- From: Ryan Moats <jayhawk@ds.internic.net>
- Date: Thu, 19 Dec 1996 09:34:04 -0600
- To: "Martin J. Duerst" <mduerst@ifi.unizh.ch>
- Cc: Leslie Daigle <leslie@bunyip.com>, uri@bunyip.com, urn-ietf@bunyip.com
Martin J. Duerst wrote:
>
> We don't want a HTML parser or something similar to need separate code
> for parsing URLs and URNs. It should be able to deal with URNs as one
> URL scheme, syntactically. It looks like that is possible, but I have
> to admit that I am no regex expert.
>
While I am not a regex expert either, there seem to me some obvious
issues here, which I have tried to address with comments on where
changes need to be made:
1. Can a URL parser handle the "urn:<NID>:" leader for URNs properly?
Having looked at the "greedy" algorithm and the Regular Expression
in the URL draft, I can say that the first part is sufficient to
pick up the scheme as "urn:<NID>". If we take the approach in
comment 3 below, then the URL spec should note that (a) schemes
may well have ":" in them or (b) a scheme beginning with "urn:"
is treated as an opaque URL because it is really a URN (ITEM FOR
URL DRAFT).
2. The URN and URL character sets are not currently aligned well.

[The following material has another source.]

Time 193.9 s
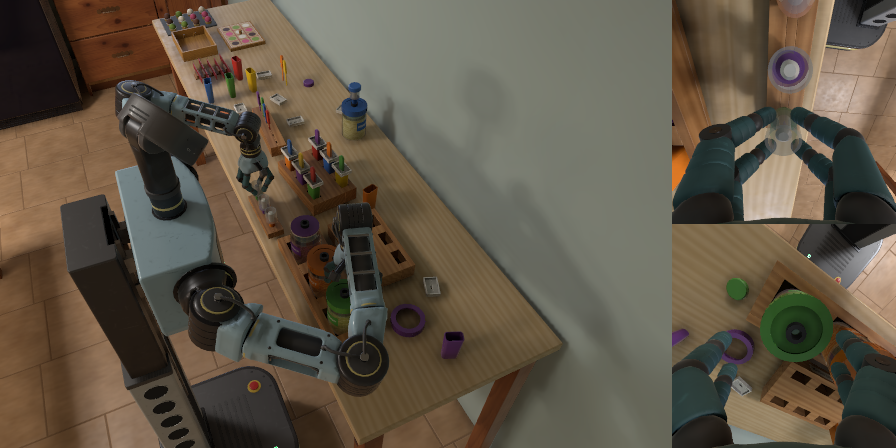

("Well" means that there are characters allowed for URLs that are
not allowed for URNs). There are currently (by my counting),
two characters allowed in the URN char set that are not allowed in
the URL char set: "\" and "%". I don't have a problem with
moving the "\" to the excluded set for URNs (ITEM FOR URN DRAFT)
"%" is also part of the URN char set only to ensure that the
definition for the end of a URN is clean. It's sole purpose is to
introduce an escape sequence for an octet (a literal "%" must be
encoded as %25). I am strengthening the language in the URN syntax
draft with respect to the "%" issue. (ITEM FOR URN DRAFT)
3. There is no specification of structure for a URN NSS. The only way
to handle this through a URL parser is for the URL parser to declare
the URN as an "opaque-URL" and do no processing on it. This
specification (if done) must be done in the URL document (ITEM
FOR URL DRAFT).
If we do these things, I think we've cleaned up the problem.
I am currently moving the "\" character to the excluded region of
the URN character set.
Ryan
Received on Thursday, 19 December 1996 10:36:55 UTC